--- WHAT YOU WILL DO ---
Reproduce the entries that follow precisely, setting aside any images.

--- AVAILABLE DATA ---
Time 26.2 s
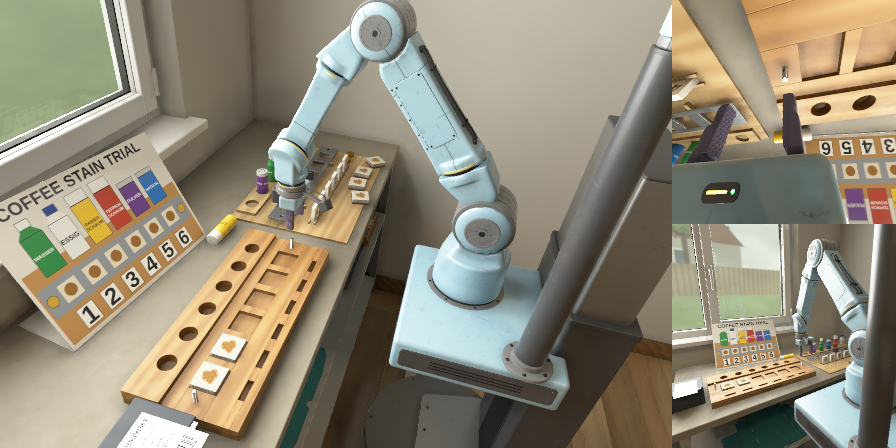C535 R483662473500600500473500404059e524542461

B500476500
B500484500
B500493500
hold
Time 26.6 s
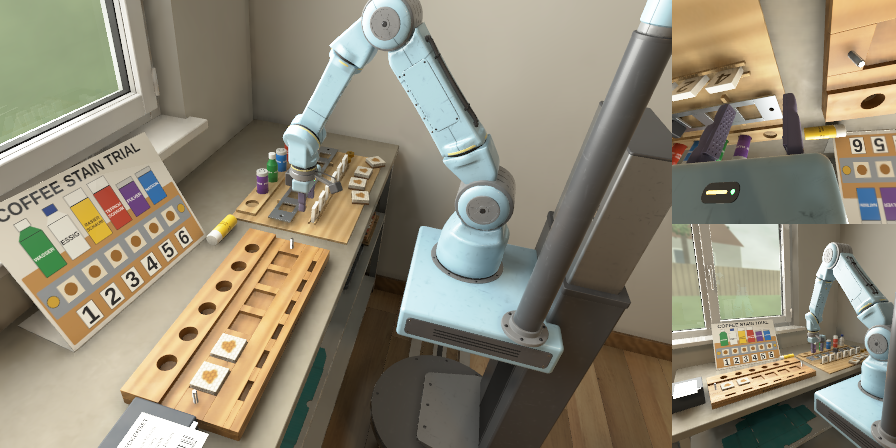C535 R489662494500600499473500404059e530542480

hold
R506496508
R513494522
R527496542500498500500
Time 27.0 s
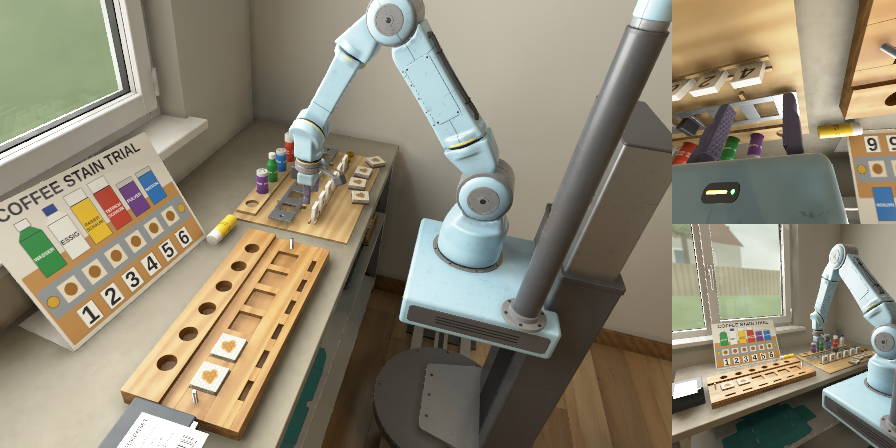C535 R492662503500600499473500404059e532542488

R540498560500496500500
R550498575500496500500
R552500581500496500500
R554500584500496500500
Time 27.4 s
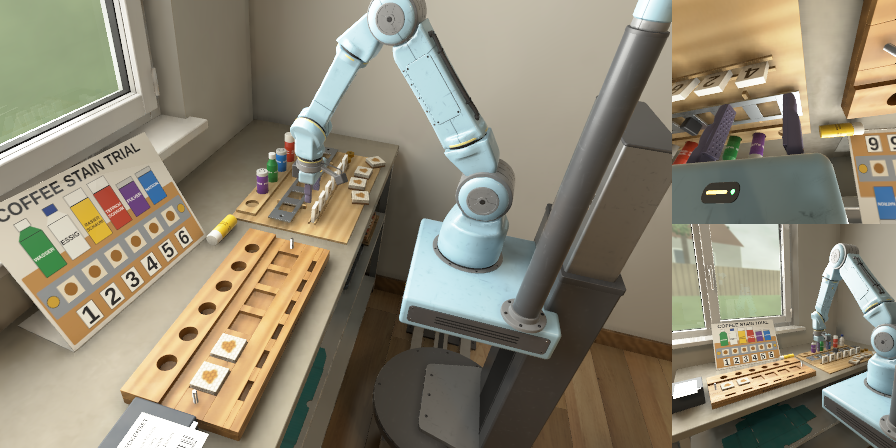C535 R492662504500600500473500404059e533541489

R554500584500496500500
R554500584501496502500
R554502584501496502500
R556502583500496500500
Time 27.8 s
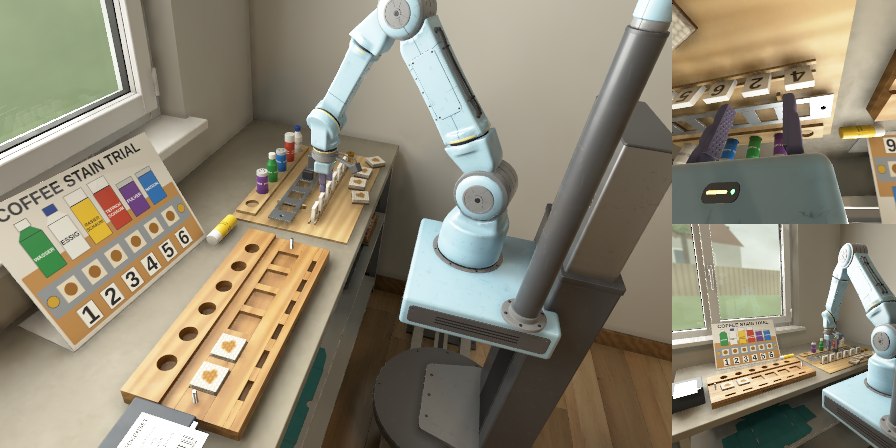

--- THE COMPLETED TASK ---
Time 26.2 s
C535 R483662473500600500473500404059e524542461

B500476500
B500484500
B500493500
hold
Time 26.6 s
C535 R489662494500600499473500404059e530542480

hold
R506496508
R513494522
R527496542500498500500
Time 27.0 s
C535 R492662503500600499473500404059e532542488

R540498560500496500500
R550498575500496500500
R552500581500496500500
R554500584500496500500
Time 27.4 s
C535 R492662504500600500473500404059e533541489

R554500584500496500500
R554500584501496502500
R554502584501496502500
R556502583500496500500
Time 27.8 s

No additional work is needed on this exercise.